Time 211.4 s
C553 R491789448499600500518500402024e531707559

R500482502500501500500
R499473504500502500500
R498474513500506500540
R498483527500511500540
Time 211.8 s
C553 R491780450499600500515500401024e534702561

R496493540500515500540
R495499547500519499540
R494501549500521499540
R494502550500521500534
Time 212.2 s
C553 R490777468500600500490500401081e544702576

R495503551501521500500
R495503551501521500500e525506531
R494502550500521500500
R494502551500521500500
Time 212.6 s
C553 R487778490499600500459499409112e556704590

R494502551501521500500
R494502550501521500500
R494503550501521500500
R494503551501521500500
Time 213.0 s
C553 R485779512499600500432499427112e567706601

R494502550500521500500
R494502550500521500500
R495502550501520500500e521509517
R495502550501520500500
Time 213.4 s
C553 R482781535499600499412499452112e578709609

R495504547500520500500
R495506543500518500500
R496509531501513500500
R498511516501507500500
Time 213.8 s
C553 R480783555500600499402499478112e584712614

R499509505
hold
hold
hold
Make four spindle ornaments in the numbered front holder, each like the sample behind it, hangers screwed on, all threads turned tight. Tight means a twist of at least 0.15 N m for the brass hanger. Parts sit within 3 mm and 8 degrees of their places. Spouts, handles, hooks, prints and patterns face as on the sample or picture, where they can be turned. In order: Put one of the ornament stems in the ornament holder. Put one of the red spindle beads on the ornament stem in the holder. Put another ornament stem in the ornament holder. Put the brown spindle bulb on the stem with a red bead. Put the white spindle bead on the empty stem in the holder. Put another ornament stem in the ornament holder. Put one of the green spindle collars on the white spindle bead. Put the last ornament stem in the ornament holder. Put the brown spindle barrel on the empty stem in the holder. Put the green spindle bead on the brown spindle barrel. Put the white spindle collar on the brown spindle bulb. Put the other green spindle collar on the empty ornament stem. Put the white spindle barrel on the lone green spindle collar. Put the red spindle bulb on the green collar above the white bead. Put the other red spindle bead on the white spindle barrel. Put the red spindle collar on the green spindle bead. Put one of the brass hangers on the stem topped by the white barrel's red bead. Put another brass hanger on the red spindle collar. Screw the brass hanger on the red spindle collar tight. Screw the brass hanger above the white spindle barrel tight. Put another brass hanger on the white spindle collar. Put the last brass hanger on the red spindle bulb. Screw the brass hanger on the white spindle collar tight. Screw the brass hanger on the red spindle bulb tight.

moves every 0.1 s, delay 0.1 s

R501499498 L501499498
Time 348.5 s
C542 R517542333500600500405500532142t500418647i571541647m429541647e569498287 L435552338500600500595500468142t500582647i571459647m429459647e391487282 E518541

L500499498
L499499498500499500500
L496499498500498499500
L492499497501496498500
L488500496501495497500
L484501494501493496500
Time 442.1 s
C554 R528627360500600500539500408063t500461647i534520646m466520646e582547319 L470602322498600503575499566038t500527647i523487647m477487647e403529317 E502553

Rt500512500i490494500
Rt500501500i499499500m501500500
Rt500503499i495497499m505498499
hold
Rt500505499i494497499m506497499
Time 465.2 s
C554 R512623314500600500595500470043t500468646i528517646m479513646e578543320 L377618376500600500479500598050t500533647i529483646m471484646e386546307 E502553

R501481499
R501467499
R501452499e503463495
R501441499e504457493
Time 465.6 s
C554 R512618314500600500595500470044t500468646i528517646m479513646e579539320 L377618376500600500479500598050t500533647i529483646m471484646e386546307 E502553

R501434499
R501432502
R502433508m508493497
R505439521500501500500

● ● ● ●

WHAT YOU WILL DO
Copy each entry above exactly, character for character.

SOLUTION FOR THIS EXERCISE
Time 211.4 s
C553 R491789448499600500518500402024e531707559

R500482502500501500500
R499473504500502500500
R498474513500506500540
R498483527500511500540
Time 211.8 s
C553 R491780450499600500515500401024e534702561

R496493540500515500540
R495499547500519499540
R494501549500521499540
R494502550500521500534
Time 212.2 s
C553 R490777468500600500490500401081e544702576

R495503551501521500500
R495503551501521500500e525506531
R494502550500521500500
R494502551500521500500
Time 212.6 s
C553 R487778490499600500459499409112e556704590

R494502551501521500500
R494502550501521500500
R494503550501521500500
R494503551501521500500
Time 213.0 s
C553 R485779512499600500432499427112e567706601

R494502550500521500500
R494502550500521500500
R495502550501520500500e521509517
R495502550501520500500
Time 213.4 s
C553 R482781535499600499412499452112e578709609

R495504547500520500500
R495506543500518500500
R496509531501513500500
R498511516501507500500
Time 213.8 s
C553 R480783555500600499402499478112e584712614

R499509505
hold
hold
hold
Make four spindle ornaments in the numbered front holder, each like the sample behind it, hangers screwed on, all threads turned tight. Tight means a twist of at least 0.15 N m for the brass hanger. Parts sit within 3 mm and 8 degrees of their places. Spouts, handles, hooks, prints and patterns face as on the sample or picture, where they can be turned. In order: Put one of the ornament stems in the ornament holder. Put one of the red spindle beads on the ornament stem in the holder. Put another ornament stem in the ornament holder. Put the brown spindle bulb on the stem with a red bead. Put the white spindle bead on the empty stem in the holder. Put another ornament stem in the ornament holder. Put one of the green spindle collars on the white spindle bead. Put the last ornament stem in the ornament holder. Put the brown spindle barrel on the empty stem in the holder. Put the green spindle bead on the brown spindle barrel. Put the white spindle collar on the brown spindle bulb. Put the other green spindle collar on the empty ornament stem. Put the white spindle barrel on the lone green spindle collar. Put the red spindle bulb on the green collar above the white bead. Put the other red spindle bead on the white spindle barrel. Put the red spindle collar on the green spindle bead. Put one of the brass hangers on the stem topped by the white barrel's red bead. Put another brass hanger on the red spindle collar. Screw the brass hanger on the red spindle collar tight. Screw the brass hanger above the white spindle barrel tight. Put another brass hanger on the white spindle collar. Put the last brass hanger on the red spindle bulb. Screw the brass hanger on the white spindle collar tight. Screw the brass hanger on the red spindle bulb tight.

moves every 0.1 s, delay 0.1 s

R501499498 L501499498
Time 348.5 s
C542 R517542333500600500405500532142t500418647i571541647m429541647e569498287 L435552338500600500595500468142t500582647i571459647m429459647e391487282 E518541

L500499498
L499499498500499500500
L496499498500498499500
L492499497501496498500
L488500496501495497500
L484501494501493496500
Time 442.1 s
C554 R528627360500600500539500408063t500461647i534520646m466520646e582547319 L470602322498600503575499566038t500527647i523487647m477487647e403529317 E502553

Rt500512500i490494500
Rt500501500i499499500m501500500
Rt500503499i495497499m505498499
hold
Rt500505499i494497499m506497499
Time 465.2 s
C554 R512623314500600500595500470043t500468646i528517646m479513646e578543320 L377618376500600500479500598050t500533647i529483646m471484646e386546307 E502553

R501481499
R501467499
R501452499e503463495
R501441499e504457493
Time 465.6 s
C554 R512618314500600500595500470044t500468646i528517646m479513646e579539320 L377618376500600500479500598050t500533647i529483646m471484646e386546307 E502553

R501434499
R501432502
R502433508m508493497
R505439521500501500500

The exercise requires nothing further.